Legislation Commented On: Legislative Proposals Relating to the Greenhouse Gas Pollution Pricing Act

Last week, the Trudeau government released draft legislation for a national price on carbon pollution, the Greenhouse Gas Pollution Pricing Act. While this significant step should be lauded as follow-through on important election and international commitments, it is another step toward embedding a disconcerting dissonance that still exists within the federal approach to assigning a monetary value to carbon emissions. Specifically, there remains a glaring and unexplained discrepancy between the soon-to-be-legislated carbon price and the dollar value associated with the social cost of carbon (SCC) used in federal regulatory analyses. In this post, I briefly recount the path to the release of last week’s legislative proposal, then explain the social cost of carbon concept and how it is used, and then conclude with a short account of the apparent dissonance between the carbon pricing in the draft legislation and the government’s SCC estimates. 

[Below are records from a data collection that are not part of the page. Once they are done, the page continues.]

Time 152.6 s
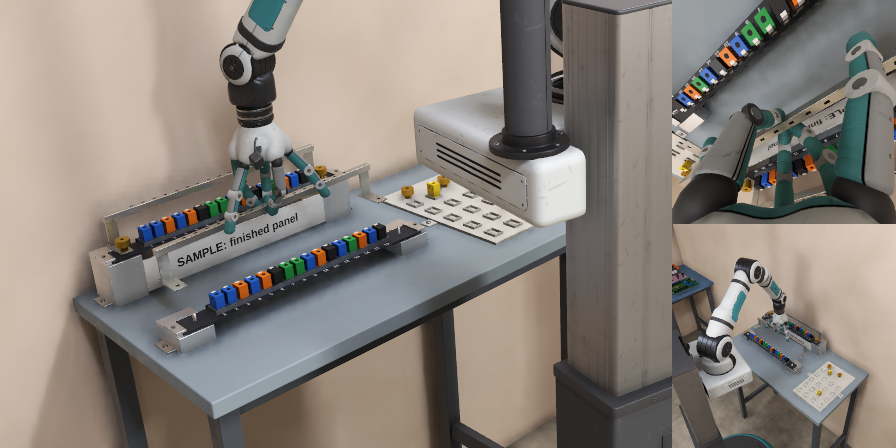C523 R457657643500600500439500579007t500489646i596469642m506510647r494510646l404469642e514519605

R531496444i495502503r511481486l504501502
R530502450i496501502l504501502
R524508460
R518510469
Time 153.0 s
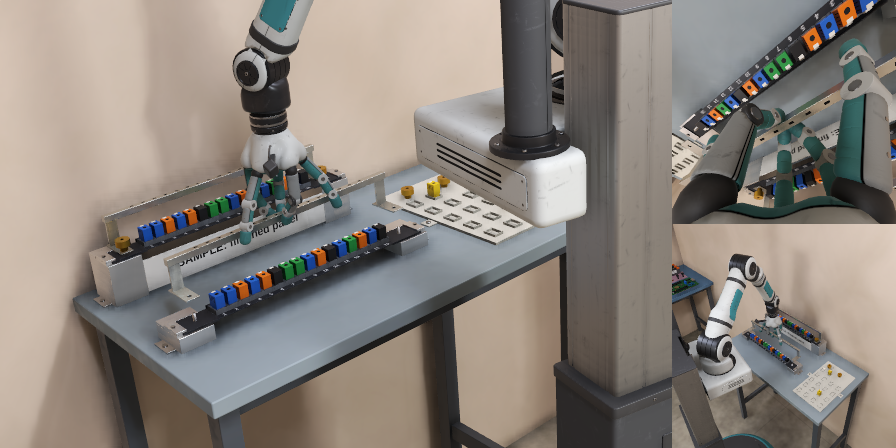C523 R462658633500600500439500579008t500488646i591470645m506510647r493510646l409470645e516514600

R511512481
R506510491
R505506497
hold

Path to Draft Federal Carbon Pricing Legislation

Soon after the fall 2015 federal election, the Trudeau government negotiated the Pan-Canadian Framework on Clean Growth and Climate Change with provincial and territorial governments (though note that Saskatchewan and Manitoba did not sign on). A central part of that framework was a commitment to pricing carbon pollution across the country by 2018. To achieve this, the federal government committed to implementing a national carbon pricing “backstop” that would apply in any province or territory that does not have a carbon pricing system in place by 2018 that is consistent with the federal scheme. Further details came in October 2016 when the federal government released the Pan-Canadian Approach to Pricing Carbon Pollution, referred to as “the benchmark”, which outlines the criteria that provinces and territories must meet in their respective carbon pricing systems. A key policy design feature is that provinces and territories have flexibility to implement carbon pollution regimes of their choice – typically either a carbon tax, cap-and-trade system, or some kind of hybrid (as many readers know, Alberta currently has the latter).

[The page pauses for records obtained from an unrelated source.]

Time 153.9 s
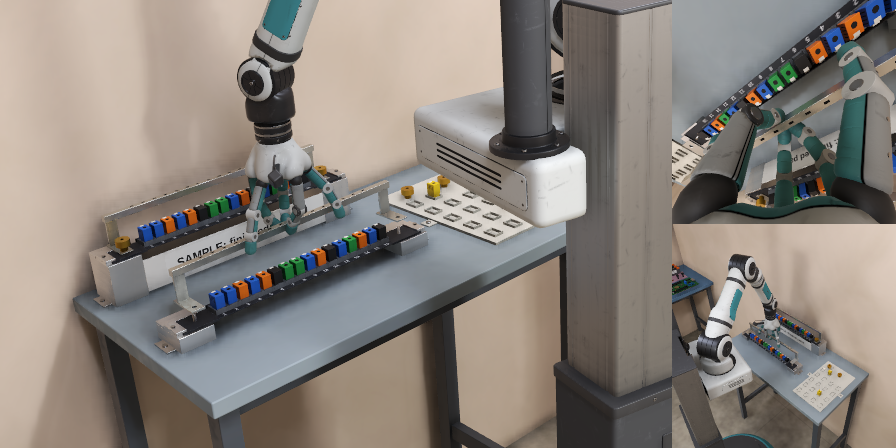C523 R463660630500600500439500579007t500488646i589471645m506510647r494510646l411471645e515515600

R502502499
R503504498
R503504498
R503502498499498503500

In May of 2017, the federal government released a Technical Paper on the Federal Carbon Pricing Backstop that fleshed out the details of the backstop. In particular, the Technical Paper laid out details of the two key components: a carbon levy (i.e. tax) applied to fossil fuels, and an output-based pricing system for industrial facilities that emit above a certain threshold. The carbon levy is to apply to liquid fuels (e.g. gasoline, diesel, aviation fuels), gaseous fuels (e.g. natural gas) and solid fuels (e.g. coal and coke) and is set for an initial period of 2018-2022. The levy amount is to be $10 per tonne annually, increasing $10 per year to $50 per tonne in 2022 (see tables at pp 6-7 of the Technical Paper). The levy is to apply to fuels used in the backstop jurisdiction and is to be payable by fuel producers, distributors and importers monthly. It is generally expected that these parties will pass the costs on to their consumers (e.g. consumers at the pump).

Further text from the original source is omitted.